Por: Rodrigo Fonseca | Especial para o Correio da Manhã

Cillian Murphy, uma estrelaque bomba

Astro de 'Oppenheimer', Cillian Murphy foi a grande atração da cerimônia de abertura d0 74º Festival de Berlim | Foto: Rodrigo Fonseca

 

Vilão da franquia "Batman", no papel do Espantalho, e protagonista de um drama político responsável pela primeira Palma de Ouro dada ao marxista Ken Loach ("Ventos da Liberdade"), o irlandês Cillian Murphy, hoje com 47 anos, completa três décadas de carreira em 2026, mas desfruta, na atualidade, de uma fase de apogeu.

Sua popularidade inflamou a abertura da 74ª Berlinale, quinta-feira (15), na capital alemã. Uma calorosa recepção a seu nome e à sua arte ampliou a expectativa do mercado exibidor por "Small Things Like These", exibido na abertura do evento, em disputa pelo Urso de Ouro.

Apesar de sua narrativa intimista e de temas ásperos (aborto, violência clerical, pobreza), o longa-metragem de Tim Mielants, vindo da Irlanda, adquiriu um status de espetáculo graças à presença do astro de "Oppenheimer", fenômeno de bilheteria que dispara como favorito ao Oscar. Cillian ganhou o Globo de Ouro pelo papel do inventor da bomba atômica em janeiro e tem tudo para levar a estatueta hollywoodiana.

Se não bastasse, ele ainda faz sucesso no streaming com a série "Peaky Blinders", trama mafiosa que, de tão aclamada, inspira uma linha de camisetas estampadas com o rosto do ator. "Queria muito trabalhar com Tim de novo, depois do que fizemos no set de 'Peaky Blinders', e saímos em busca de um projeto até que minha mulher me sugeriu a literatura de Claire Keegan", disse Murphy, ovacionado na Berlinale.

O best-seller homônimo de Claire foi a base de "Small Things Like These", cuja produção é assinada pelos atores Matt Damon, Ben Affleck e pelo próprio Cillian, que protagoniza o filme no papel de Bill Furlong, chefe de um entreposto de carvão.
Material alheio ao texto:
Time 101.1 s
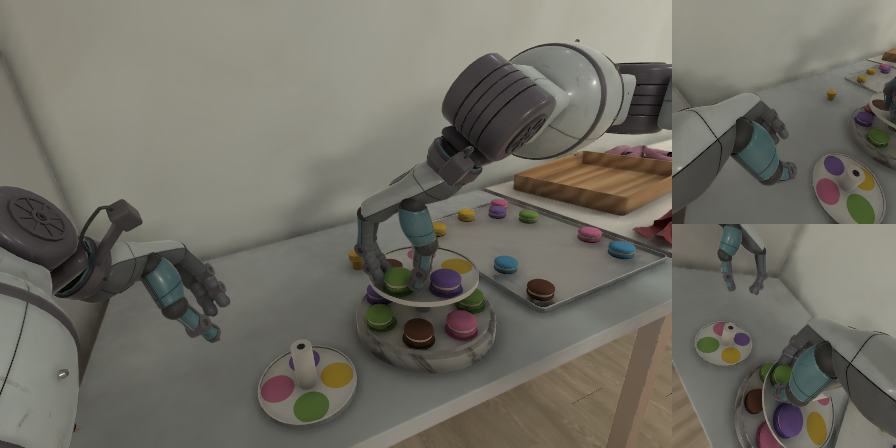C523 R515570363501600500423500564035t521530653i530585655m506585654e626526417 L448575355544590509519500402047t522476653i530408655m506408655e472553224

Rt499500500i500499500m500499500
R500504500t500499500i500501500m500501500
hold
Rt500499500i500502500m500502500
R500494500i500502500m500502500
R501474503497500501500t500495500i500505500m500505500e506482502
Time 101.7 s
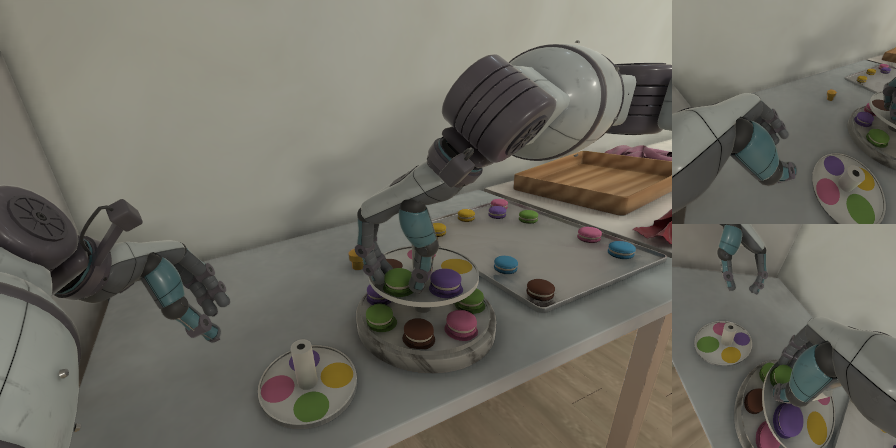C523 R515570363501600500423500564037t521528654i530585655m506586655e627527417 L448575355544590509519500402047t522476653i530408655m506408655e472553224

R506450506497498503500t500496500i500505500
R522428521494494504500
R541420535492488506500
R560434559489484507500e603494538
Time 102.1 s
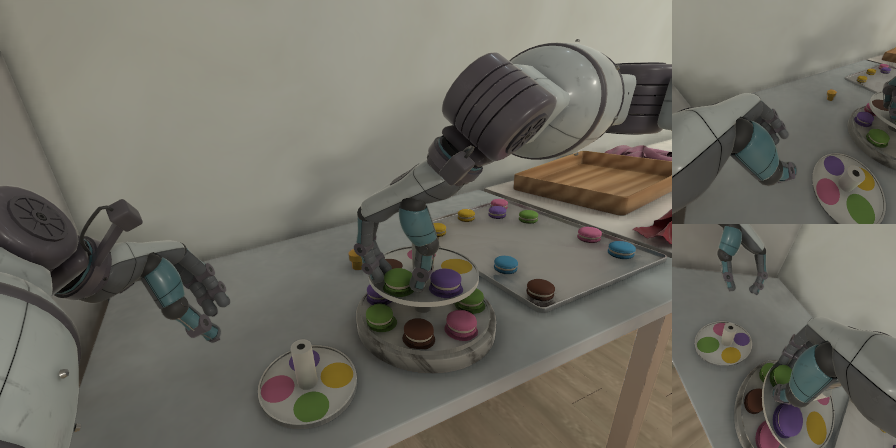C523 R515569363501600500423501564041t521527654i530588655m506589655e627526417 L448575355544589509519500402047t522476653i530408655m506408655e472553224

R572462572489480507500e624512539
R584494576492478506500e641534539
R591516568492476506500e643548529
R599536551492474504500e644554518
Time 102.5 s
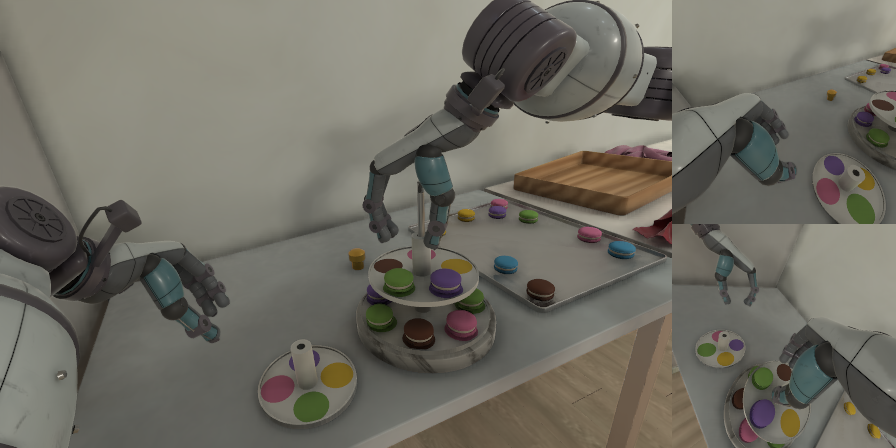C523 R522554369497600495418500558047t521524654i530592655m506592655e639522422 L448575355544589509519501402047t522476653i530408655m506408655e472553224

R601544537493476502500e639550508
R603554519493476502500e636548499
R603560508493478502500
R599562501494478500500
Às vésperas do Natal de 1985, ele se dá conta de segredos de sua comunidade, envolvendo uma atitude dominadora da Igreja envolvendo adolescentes grávidas. É uma alusão ao caso conhecido como As Irmãs Madalena, no qual jovens eram escondidas em conventos, por freiras, e tinha seus bebês confiscados. Emma Watson é a religiosa que entra em choque com Furlong. "A arte pode ser um alívio para as feridas", disse Murphy.

Parceiro de Cillian em "Oppenheimer", Damon passou por Berlim para assegurar uma acolhida mais serena a um longa polêmico.

"Com esse time de artistas envolvidos, meu trabalho era apenas facilitar o ambiente para todos", disse Damon.

Nesta sexta-feira, a competição pelo Ursode Ouro segue com "My Favorite Cake", de Maryam Moghadam e Behtash Sanaeeha, produção iraniana no qual uma solitária septuagenária abre o coração para um novo amor. Os artistas e filmes premiados do evento serão anunciados no dia 24, pelo júri presidido pela atriz Lupita Nyong'o.

"Vai ser apimentado", disse Lupita na coletiva do júri, ressaltando o clima de polêmica que espreita a competição.

Laureado com o prêmio de Melhor Direção no Festival de Locarno de 2021 pelo thriller "Zeros and Ones", o mestre do cinema outsider americano Abel Ferrara regressa à Berlinale, quatro anos depois de ter concorrido com "Sibéria" (hoje na grade da Amazon Prime), pelas vias do cinema documental, com "Turn In The Wound".

Realizador de longas de ficção cultuados como "Rei de Nova York" (1990) e "Vício Frenético" (1992), Ferrara promove um balanço do projeto geracional de seus conterrâneos de promover a paz mundial, num estudo que pega carona nas músicas de Patti Smith. A cantora e escritora é o foco a partir do qual ele cartografa sequelas da guerra na Ucrânia.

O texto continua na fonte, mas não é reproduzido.